Préfet, M. Nunez est coordonnateur national du renseignement et de la lutte contre le terrorisme depuis le 15 juillet 2020, après avoir été secrétaire d’Etat auprès du ministre de l’Intérieur Christophe Castaner, directeur général de la Sécurité intérieure et préfet de police des Bouches-du-Rhône.

SPDS vous propose un compte-rendu succinct de cette conférence passionnante.

I. Le rôle du coordonateur du renseignement

1. Un rôle de coordination

Le coordonnateur est chargé d’assurer la coordination de tous les services de renseignement français, au nombre de 10 (6 font partie du 1er cercle à savoir la DGSE, la DRSD, la DRM, la DNRED et Tracfin, et 4 services généralistes appartiennent au 2nd cercle).

Les services de renseignement mettent en œuvre des techniques d’enquête, par nature intrusives et donc encadrées, en vue de la réalisation de sept finalités : la sécurité nationale, les intérêts essentiels de la politique étrangère et l’exécution des engagements européens et internationaux de la France, la protection des intérêts économiques et scientifiques, la lutte contre le terrorisme, la prévention de la criminalité et de la délinquance organisée, la prévention des violences collectives de nature à porter gravement atteinte à la paix publique.

2. Un rôle d’encadrement

Le coordonateur veille également à ce que tous les services soient encadrés au niveau législatif dans leur action. Les services agissent après autorisation du Premier ministre et avis de la Commission Nationale de Contrôle des Techniques de Renseignement (CNCTR). Cet encadrement législatif vise à protéger les libertés et les intérêts fondamentaux de la nation.
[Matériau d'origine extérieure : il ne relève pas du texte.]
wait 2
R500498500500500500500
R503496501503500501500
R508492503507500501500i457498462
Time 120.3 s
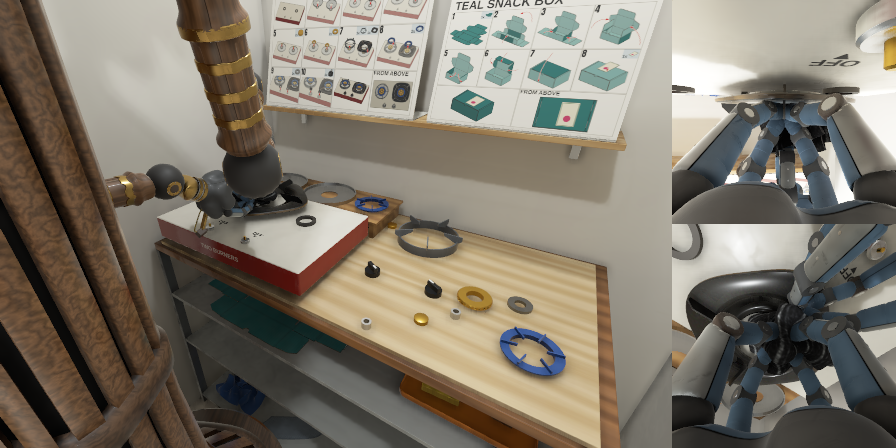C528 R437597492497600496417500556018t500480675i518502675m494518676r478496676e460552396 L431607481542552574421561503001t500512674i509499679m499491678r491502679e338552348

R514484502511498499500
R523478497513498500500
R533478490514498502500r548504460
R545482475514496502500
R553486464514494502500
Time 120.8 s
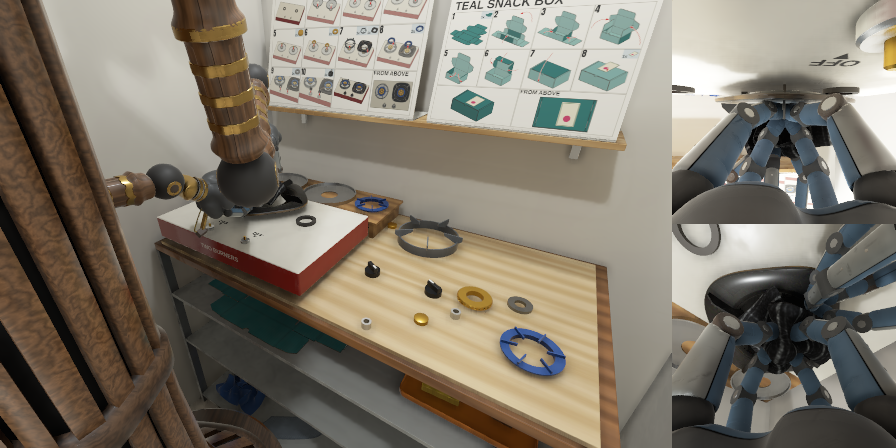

Pour le coordonateur, il s’agit donc de définir les documents d’orientation des services de renseignement en fonction de l’état de la menace. Ces documents ont pris une ampleur importante depuis 2017, date de création du rôle de CNR. En plus d’un rôle d’orientation, ces documents de doctrine fixent également la manière dont les services de renseignement travaillent ensemble et mutualisent leur process (sur la question des technologies de communication par exemple) au profit d’une plus grande efficacité de la protection des citoyens .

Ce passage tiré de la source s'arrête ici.